Deconstructing the saying "time heals"
Recently, I realized that losing my only sibling, David, in 1983, has some similarities to losing a spouse. As a kid, my brother was my person. The two of us shared the same home, the same parents. We went on the same family vacations; we weathered our parents’ divorce together. When David died, I thought time would stop. It was incredulous to me that the sun could continue to rise and set each day without him in the world.
The age old, ubiquitous expression, “Time heals,” is at best a partial truth, more likely a myth. Time doesn’t heal so much as it continues. The sun continued to rise and set each day without David in the world. Those days turned to weeks, months, years.

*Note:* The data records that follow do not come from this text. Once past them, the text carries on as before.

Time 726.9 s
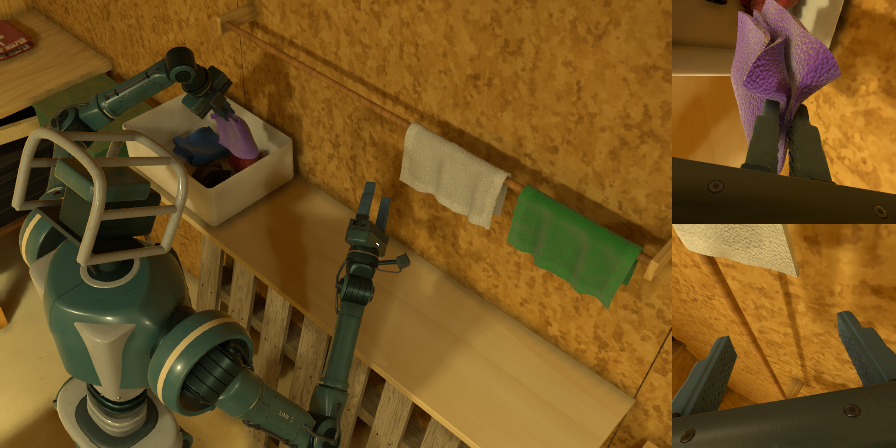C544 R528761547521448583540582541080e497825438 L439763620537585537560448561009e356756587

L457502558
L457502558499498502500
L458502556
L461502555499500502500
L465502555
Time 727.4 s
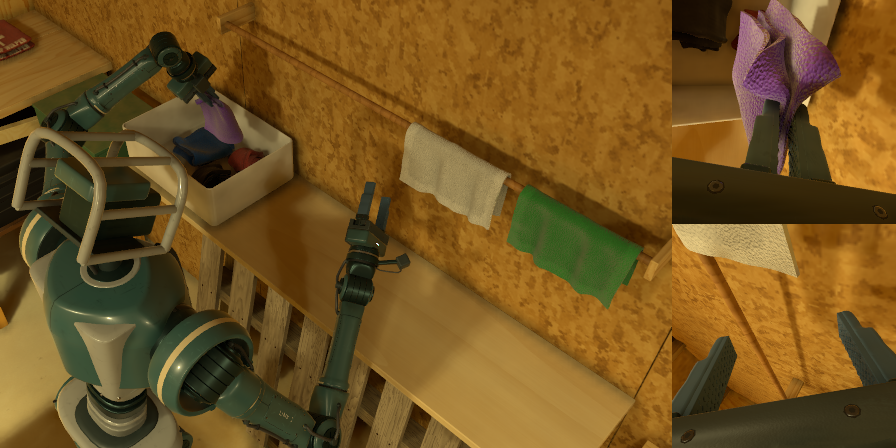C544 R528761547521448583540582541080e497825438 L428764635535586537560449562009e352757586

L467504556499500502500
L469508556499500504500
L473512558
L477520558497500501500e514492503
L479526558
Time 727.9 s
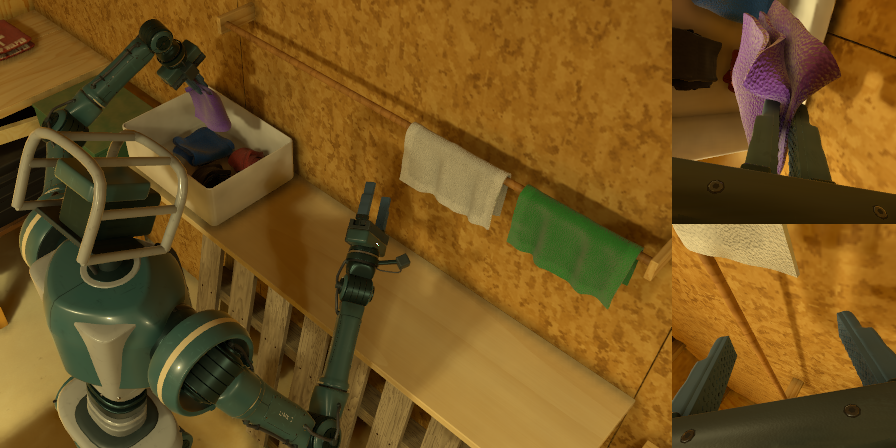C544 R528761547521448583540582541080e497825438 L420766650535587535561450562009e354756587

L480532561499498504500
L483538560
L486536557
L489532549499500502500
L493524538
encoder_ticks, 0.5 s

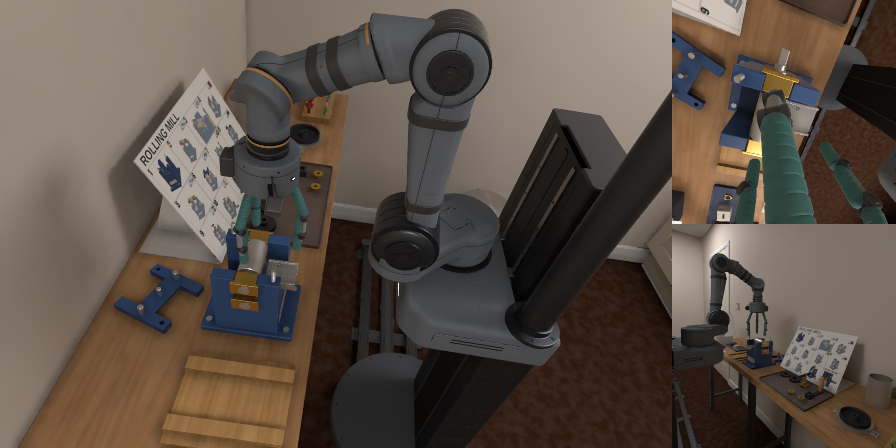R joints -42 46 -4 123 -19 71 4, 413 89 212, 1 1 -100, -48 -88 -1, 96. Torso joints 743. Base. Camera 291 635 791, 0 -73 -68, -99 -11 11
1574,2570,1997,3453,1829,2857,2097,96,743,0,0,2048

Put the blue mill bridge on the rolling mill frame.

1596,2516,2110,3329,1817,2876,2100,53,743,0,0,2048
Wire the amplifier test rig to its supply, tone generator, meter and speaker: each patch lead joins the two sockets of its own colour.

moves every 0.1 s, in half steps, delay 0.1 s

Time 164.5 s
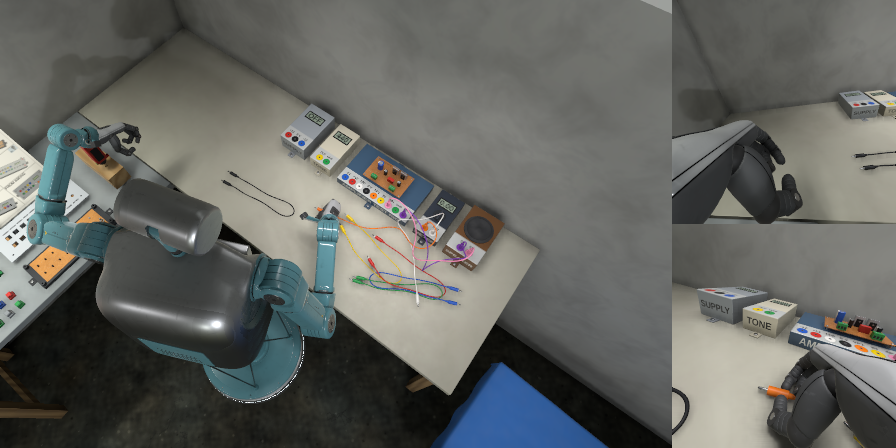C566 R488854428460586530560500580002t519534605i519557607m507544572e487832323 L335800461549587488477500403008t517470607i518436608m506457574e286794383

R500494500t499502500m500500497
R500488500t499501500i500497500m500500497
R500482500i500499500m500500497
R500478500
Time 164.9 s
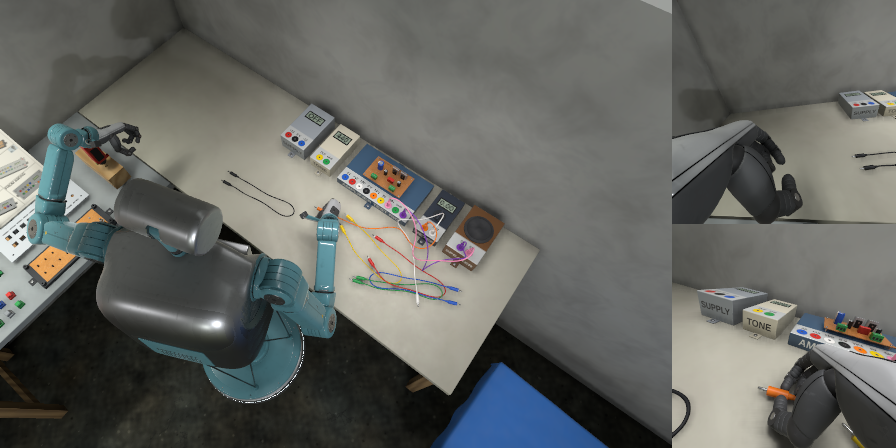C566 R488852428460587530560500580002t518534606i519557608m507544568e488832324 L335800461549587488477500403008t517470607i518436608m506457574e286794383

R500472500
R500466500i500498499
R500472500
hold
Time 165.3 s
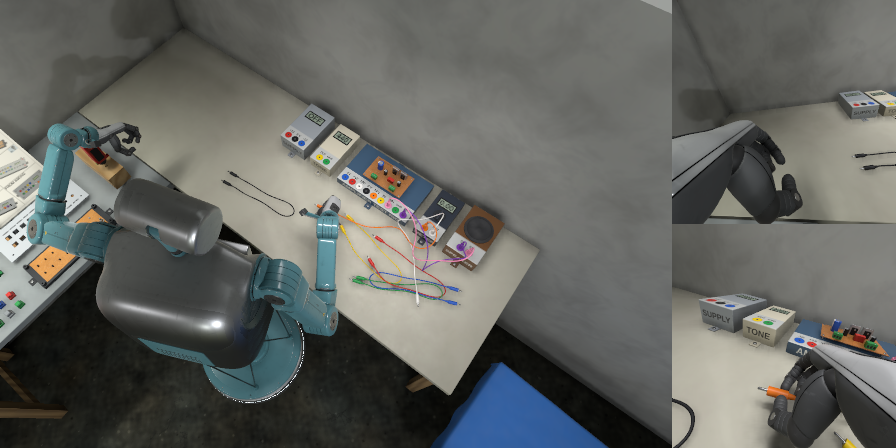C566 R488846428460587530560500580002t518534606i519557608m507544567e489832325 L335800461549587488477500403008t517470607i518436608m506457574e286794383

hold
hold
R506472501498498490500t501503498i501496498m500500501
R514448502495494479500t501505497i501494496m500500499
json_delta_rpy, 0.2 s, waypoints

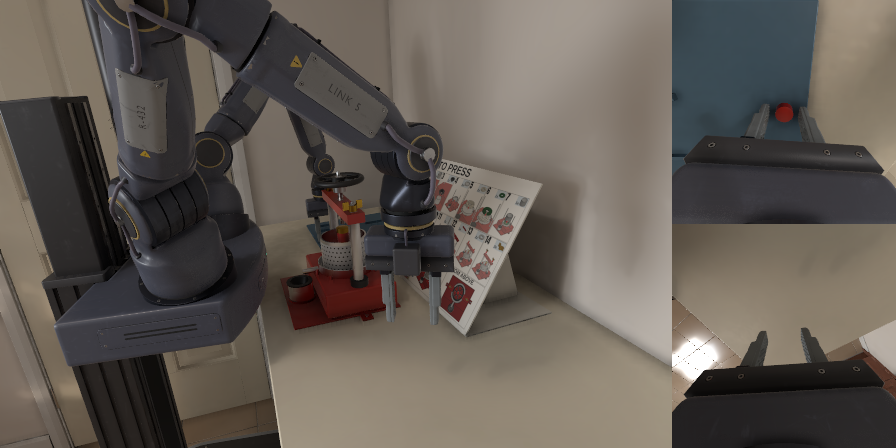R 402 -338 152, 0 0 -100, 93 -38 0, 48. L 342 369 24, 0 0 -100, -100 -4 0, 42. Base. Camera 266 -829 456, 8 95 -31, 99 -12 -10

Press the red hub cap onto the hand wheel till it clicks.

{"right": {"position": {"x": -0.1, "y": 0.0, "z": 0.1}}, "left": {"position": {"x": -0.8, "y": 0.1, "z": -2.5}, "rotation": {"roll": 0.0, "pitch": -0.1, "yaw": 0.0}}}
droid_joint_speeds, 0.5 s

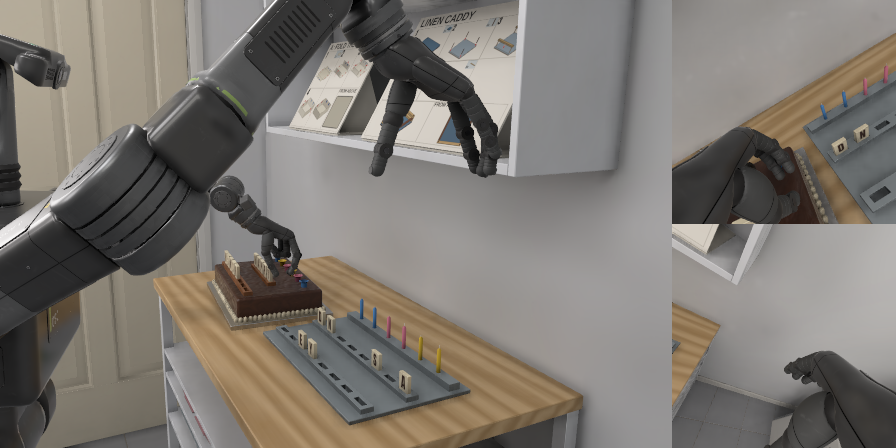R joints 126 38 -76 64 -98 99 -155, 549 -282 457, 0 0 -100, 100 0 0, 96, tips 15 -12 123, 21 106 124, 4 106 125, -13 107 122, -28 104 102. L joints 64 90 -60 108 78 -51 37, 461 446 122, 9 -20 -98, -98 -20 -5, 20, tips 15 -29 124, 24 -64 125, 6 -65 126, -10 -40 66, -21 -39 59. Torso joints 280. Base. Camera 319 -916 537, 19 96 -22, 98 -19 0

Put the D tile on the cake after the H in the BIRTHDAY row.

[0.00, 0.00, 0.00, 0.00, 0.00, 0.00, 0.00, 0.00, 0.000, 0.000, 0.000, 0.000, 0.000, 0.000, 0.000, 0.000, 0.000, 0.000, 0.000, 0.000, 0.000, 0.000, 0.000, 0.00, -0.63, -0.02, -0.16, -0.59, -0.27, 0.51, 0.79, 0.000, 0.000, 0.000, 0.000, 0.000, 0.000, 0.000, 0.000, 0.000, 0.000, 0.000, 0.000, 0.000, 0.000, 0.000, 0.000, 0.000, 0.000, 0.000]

That the world cannot possibly go on is disproved. Perhaps the, “Time heals” myth is where the erroneous notion of, “Getting over it,” (the grief or loss) comes from. A point in time when we are over the death of a loved one is quite simply a false, albeit common, notion. Grief comes at the loss of a person you loved. You don’t get over your love for someone who is still alive, so why would you get over your love for someone who has died?
For 38 years the sun has continued to rise and set each day and I can tell you that I have never gotten over my love or loss of David and I won’t. I have learned to carry that love and loss with me.
Losing David at an early age and my mother some years later were some of the reasons I fell in love with Bob. As a palliative care and hospice physician, he had helped families who were losing their loved ones. He would always say, “I have seen death thousands of times, it is peaceful. The patient is going to be fine, it’s the family I worry about because they have to go on after the death.” Guidance such as “Precious Time,” and “Hope and Prepare” that I wrote about in The Hospice Doctor’s Widow: a Journal, are as much or more for the survivors as the patients.
If we are lucky enough to love someone, the grief and sadness when we lose them is unavoidable and a testament to that love.